Już za niespełna siedem miesięcy gminy przejmą faktyczne władztwo nad odpadami, a znowelizowana ustawa o utrzymaniu czystości i porządku w gminach (u.c.p.g.) zacznie obowiązywać wraz ze wszystkimi zawartymi w niej zapisami. Niestety, mimo tak bliskiego terminu realizacji rewolucyjnych zadań dla samorządów, wiele przepisów wciąż czeka na precyzyjne wyjaśnienia czy też oficjalne interpretacje prawne. – Większość kontrowersyjnych wypowiedzi, które słyszymy na temat „rewolucji systemu”, wynika z niejasności i niespójności przepisów. To jest słaby punkt, który należałoby wyeliminować. Pamiętajmy jednak, że nadrzędnym celem tej ustawy jest skuteczne gospodarowanie odpadami – podkreśla Tomasz Uciński, prezes Krajowej Izby Gospodarki Odpadami.

Jednym ze słabych punktów znowelizowanej ustawy jest narzucenie gminom organizacji systemu w oparciu o przetargi na odbiór lub odbiór i zagospodarowanie odpadów komunalnych, bez żadnej możliwości samodzielnego decydowania o innych sposobach. Z art. 6d i 6e ustawy u.c.p.g. stanowczo nie zgodził się prezydent Inowrocławia, Ryszard Brejza. Wystąpił on z wnioskiem do Trybunału Konstytucyjnego o zbadanie zgodności tych przepisów z Konstytucją. Wywołało to burzliwą dyskusję, której pokłosiem były stanowcze zapewnienia przedstawicieli rządu (podczas spotkania Komisji Wspólnej Rządu i Samorządu Terytorialnego) o braku możliwości wycofania się z tak fundamentalnego elementu znowelizowanej ustawy.

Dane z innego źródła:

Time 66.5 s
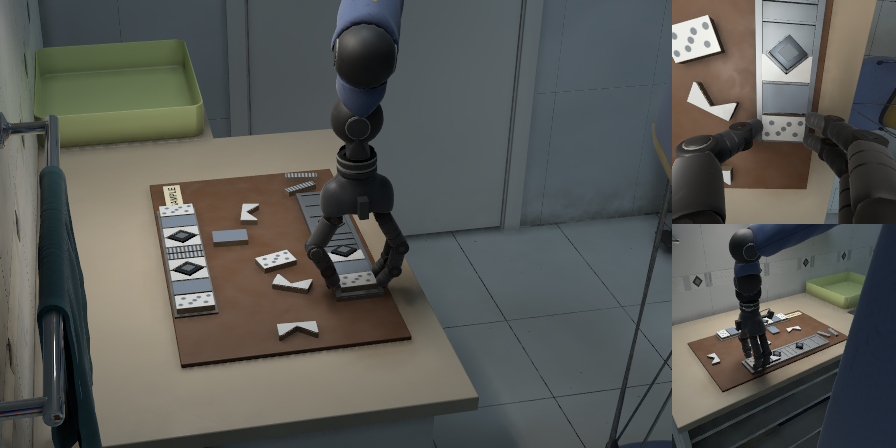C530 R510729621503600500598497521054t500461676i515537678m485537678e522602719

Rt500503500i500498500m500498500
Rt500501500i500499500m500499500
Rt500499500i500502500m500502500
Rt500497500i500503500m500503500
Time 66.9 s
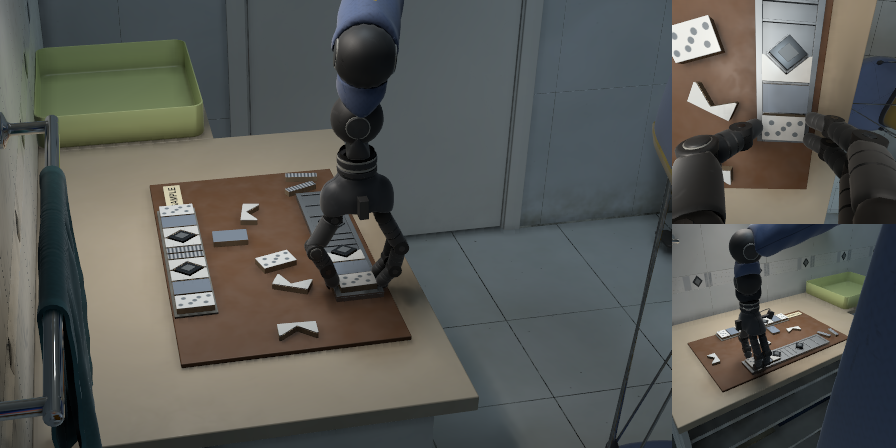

Jako reprezentant spółek komunalnych z większościowym udziałem samorządowym KIGO wielokrotnie postulowało, aby zapewnić gminom możliwości korzystania z zasad zgodnych z doktryną „in house”. Taki system, jak dowodzą przykłady systemów organizacji rynku odpadowego, zastosowane u naszych sąsiadów – np. w Szwecji i Niemczech – jest efektywny ekologicznie i ekonomicznie. Niestety, nasze postulaty nie zostały uwzględnione w ostatecznym kształcie ustawy, musimy więc wywiązać się z obowiązków, które wynikają z nowych przepisów. Samorządy powinny, respektując obowiązujące przepisy, przystąpić do realizacji nowych, trudnych zadań. Jednocześnie wszyscy oczekujemy jak najszybszych rozstrzygnięć w odniesieniu do kontrowersyjnych i niespójnych zapisów. Nie możemy zapominać o tym, jak długo czekaliśmy na przepisy dające gminom „władztwo” nad odpadami, dzięki któremu mamy szansę na skuteczne zagospodarowywanie odpadów. To jest nadrzędny cel tej ustawy i naszych wieloletnich działań – mówi T. Uciński. – W dobie rewolucyjnych zmian w polskim sektorze odpadowym, dzięki współpracy instytucji państwowych, samorządowych oraz podmiotów prywatnych i samorządowych, przedsiębiorstwa komunalne mogą być sprawnym i wypróbowanym partnerem w realizacji zadań publicznych, z korzyścią dla mieszkańców i rozwoju całego sektora odpadowego. W przypadku wyeliminowania firm komunalnych z rynku niemożliwe będzie osiągnięcie zaplanowanych poziomów odzysku i recyklingu. Musimy szanować prawo, siebie nawzajem i dążyć do usprawnienia systemu.